Thursday, January 11, 2007

Thursday Night Mega-Spectacular Post

I spoke to Will last night from a couch in the front bar of a small acoustic venue in the Lower East Side. Leonard Cohen was being played on the house system while we talked and when I left the show, "Sad Eyed Lady of the Lowlands" could be heard beneath the bar room chatter. He spent xmas and new years with his family and is now in Reno without a plane ticket home. Unlike me, Will is very good at relaxing and I envy how much he must be taking advantage of this time off for such. I assured him that we'd be back in the van together before we know it. Sort of saying it for my own ears as well. Gotta enjoy this time as much as possible. Its not so bad that the touring business shuts down in December and January.

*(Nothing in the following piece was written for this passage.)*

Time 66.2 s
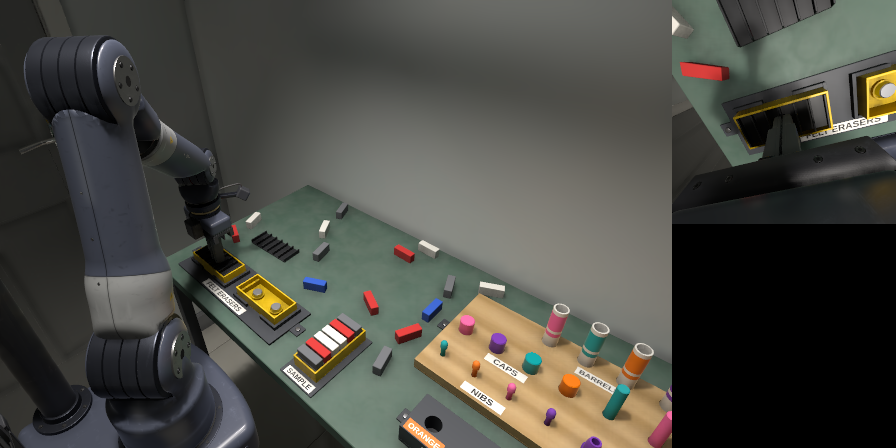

So as I wait for our tour schedule for the year to get finalized, while everyone I know is at work, I have been taking the subway to its farthest reaches. I find that I cant go anywhere without stumbling past something iconic, something constantly depicted in movies and literature, in print or television. Its a strange feeling to know your way around a place you've never been before, to move about along the backdrop of popular culture, to try to derive meaning from the eerie open air above ground zero or the lit-up calamity of times square...

Yesterday, I took the train up to Harlem and wandered down Malcolm X Blvd, sticking out like more of an ethnic sore thumb than I may ever have experienced. More so than I've ever stuck out in Oakland. Harlem is beautiful: the huddled decaying buildings, the density of a seemingly genuine neighborhood culture, the relics of all these things I read about in history class. Whether you're very conscious of it or not, you get an image in your head of how something looks and feels all your life. Its an incredible feeling to obliterate that notion in one swift and vivid plunge into reality.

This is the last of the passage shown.